Accogliete nelle vostre librerie l'arte dissacrante delle “Stroncature” brullesche

Giampiero Mughini

Da Saviano a Baricco fino ad Augias e Murgia, nel suo mattatoio Davide Brullo passa in rassegna il peggio dalla letteratura italiana. E ne ha per tutti

Ho tale simpatia per un corsaro della scrittura e della letteratura quale Davide Brullo da perdonargli che in questo suo recentissimo “Stroncature” – sottotitolo “Il peggio della letteratura italiana (o quasi)” – si sia messo a “stroncare” un libro del mio valoroso amico Aldo Cazzullo, oltretutto una stroncatura del tutto pretestuosa. Detto questo se uno come Brullo non ci fosse, bisognerebbe inventarlo, e lo sta dicendo uno che come sanno i miei venticinque lettori del Foglio, di stroncature non ne scrive. Se un libro non mi piace non lo leggo. Ho letto pochissimi dei romanzi italiani pubblicati nel terzo millennio; le volte che avevo preso un qualche romanzo finalista dello Strega ne ho ancora i brividi.

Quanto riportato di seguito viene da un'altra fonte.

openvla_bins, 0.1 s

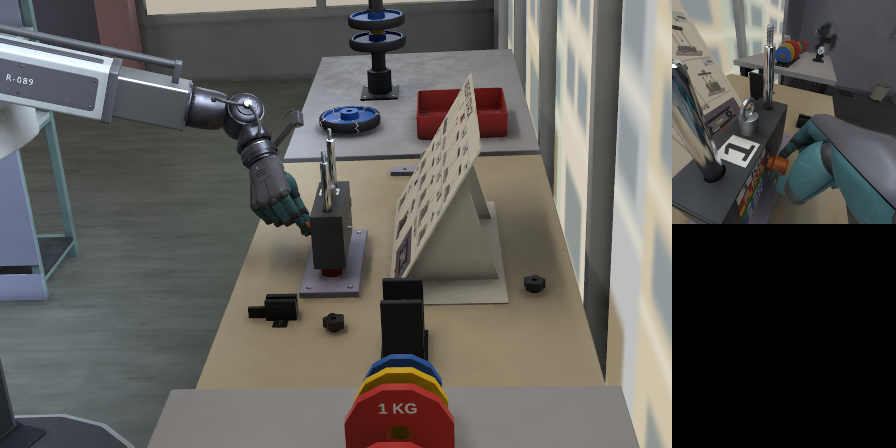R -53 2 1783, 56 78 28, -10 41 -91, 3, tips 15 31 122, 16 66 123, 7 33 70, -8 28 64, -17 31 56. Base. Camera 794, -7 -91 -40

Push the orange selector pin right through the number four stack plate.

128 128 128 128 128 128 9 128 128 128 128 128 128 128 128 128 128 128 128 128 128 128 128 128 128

Di più. Se uno scrittore ha un grande successo di pubblico, di solito me ne astengo, reputo che lui non abbia bisogno di me come lettore. Quando l’Andrea Camilleri debuttante pubblicava quei suoi splendidi romanzi da Sellerio, libri che vendevano tre/quattromila copie, io non me ne perdevo uno. Da quando ha preso a inanellare romanzi che magari superavano le centomila copie vendute non l’ho mai più letto, oltre che inorridire tutte le volte che commisuravano la sua figura intellettuale su quella di Leonardo Sciascia, lui sì un maestro irripetibile.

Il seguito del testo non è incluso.